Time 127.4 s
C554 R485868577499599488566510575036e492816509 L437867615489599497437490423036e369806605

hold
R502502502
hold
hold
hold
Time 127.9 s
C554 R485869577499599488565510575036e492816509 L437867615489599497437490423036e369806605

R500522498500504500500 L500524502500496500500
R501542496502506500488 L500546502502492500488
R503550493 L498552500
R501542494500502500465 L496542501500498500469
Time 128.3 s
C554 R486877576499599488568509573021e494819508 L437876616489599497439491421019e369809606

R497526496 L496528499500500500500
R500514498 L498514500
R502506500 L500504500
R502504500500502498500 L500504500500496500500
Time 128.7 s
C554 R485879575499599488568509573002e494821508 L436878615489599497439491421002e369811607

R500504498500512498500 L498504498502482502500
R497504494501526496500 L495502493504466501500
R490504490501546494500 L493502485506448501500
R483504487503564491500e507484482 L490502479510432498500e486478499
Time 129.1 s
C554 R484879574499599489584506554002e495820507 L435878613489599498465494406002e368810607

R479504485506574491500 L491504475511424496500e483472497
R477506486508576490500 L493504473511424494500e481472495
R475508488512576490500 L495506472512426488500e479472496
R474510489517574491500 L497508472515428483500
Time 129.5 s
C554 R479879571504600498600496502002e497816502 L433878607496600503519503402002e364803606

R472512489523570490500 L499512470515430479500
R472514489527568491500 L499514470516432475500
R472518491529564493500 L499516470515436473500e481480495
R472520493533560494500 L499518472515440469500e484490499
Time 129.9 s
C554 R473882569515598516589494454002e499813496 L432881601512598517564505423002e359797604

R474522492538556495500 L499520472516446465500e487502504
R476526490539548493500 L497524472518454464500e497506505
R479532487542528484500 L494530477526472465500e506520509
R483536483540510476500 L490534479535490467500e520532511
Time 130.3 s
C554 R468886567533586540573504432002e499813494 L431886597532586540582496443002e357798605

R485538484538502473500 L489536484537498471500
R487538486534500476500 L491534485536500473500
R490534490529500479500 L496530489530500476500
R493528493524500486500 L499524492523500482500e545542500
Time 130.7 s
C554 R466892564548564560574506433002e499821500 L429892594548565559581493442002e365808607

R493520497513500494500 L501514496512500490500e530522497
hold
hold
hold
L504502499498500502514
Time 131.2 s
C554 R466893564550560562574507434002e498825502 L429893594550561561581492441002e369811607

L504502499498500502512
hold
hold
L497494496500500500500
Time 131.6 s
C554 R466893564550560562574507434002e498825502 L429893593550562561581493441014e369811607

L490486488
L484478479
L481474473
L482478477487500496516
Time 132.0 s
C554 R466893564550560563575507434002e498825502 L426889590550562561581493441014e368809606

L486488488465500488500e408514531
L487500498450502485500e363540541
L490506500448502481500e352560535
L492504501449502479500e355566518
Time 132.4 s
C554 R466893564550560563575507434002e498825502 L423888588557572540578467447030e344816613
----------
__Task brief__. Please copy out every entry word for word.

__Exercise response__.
Time 127.4 s
C554 R485868577499599488566510575036e492816509 L437867615489599497437490423036e369806605

hold
R502502502
hold
hold
hold
Time 127.9 s
C554 R485869577499599488565510575036e492816509 L437867615489599497437490423036e369806605

R500522498500504500500 L500524502500496500500
R501542496502506500488 L500546502502492500488
R503550493 L498552500
R501542494500502500465 L496542501500498500469
Time 128.3 s
C554 R486877576499599488568509573021e494819508 L437876616489599497439491421019e369809606

R497526496 L496528499500500500500
R500514498 L498514500
R502506500 L500504500
R502504500500502498500 L500504500500496500500
Time 128.7 s
C554 R485879575499599488568509573002e494821508 L436878615489599497439491421002e369811607

R500504498500512498500 L498504498502482502500
R497504494501526496500 L495502493504466501500
R490504490501546494500 L493502485506448501500
R483504487503564491500e507484482 L490502479510432498500e486478499
Time 129.1 s
C554 R484879574499599489584506554002e495820507 L435878613489599498465494406002e368810607

R479504485506574491500 L491504475511424496500e483472497
R477506486508576490500 L493504473511424494500e481472495
R475508488512576490500 L495506472512426488500e479472496
R474510489517574491500 L497508472515428483500
Time 129.5 s
C554 R479879571504600498600496502002e497816502 L433878607496600503519503402002e364803606

R472512489523570490500 L499512470515430479500
R472514489527568491500 L499514470516432475500
R472518491529564493500 L499516470515436473500e481480495
R472520493533560494500 L499518472515440469500e484490499
Time 129.9 s
C554 R473882569515598516589494454002e499813496 L432881601512598517564505423002e359797604

R474522492538556495500 L499520472516446465500e487502504
R476526490539548493500 L497524472518454464500e497506505
R479532487542528484500 L494530477526472465500e506520509
R483536483540510476500 L490534479535490467500e520532511
Time 130.3 s
C554 R468886567533586540573504432002e499813494 L431886597532586540582496443002e357798605

R485538484538502473500 L489536484537498471500
R487538486534500476500 L491534485536500473500
R490534490529500479500 L496530489530500476500
R493528493524500486500 L499524492523500482500e545542500
Time 130.7 s
C554 R466892564548564560574506433002e499821500 L429892594548565559581493442002e365808607

R493520497513500494500 L501514496512500490500e530522497
hold
hold
hold
L504502499498500502514
Time 131.2 s
C554 R466893564550560562574507434002e498825502 L429893594550561561581492441002e369811607

L504502499498500502512
hold
hold
L497494496500500500500
Time 131.6 s
C554 R466893564550560562574507434002e498825502 L429893593550562561581493441014e369811607

L490486488
L484478479
L481474473
L482478477487500496516
Time 132.0 s
C554 R466893564550560563575507434002e498825502 L426889590550562561581493441014e368809606

L486488488465500488500e408514531
L487500498450502485500e363540541
L490506500448502481500e352560535
L492504501449502479500e355566518
Time 132.4 s
C554 R466893564550560563575507434002e498825502 L423888588557572540578467447030e344816613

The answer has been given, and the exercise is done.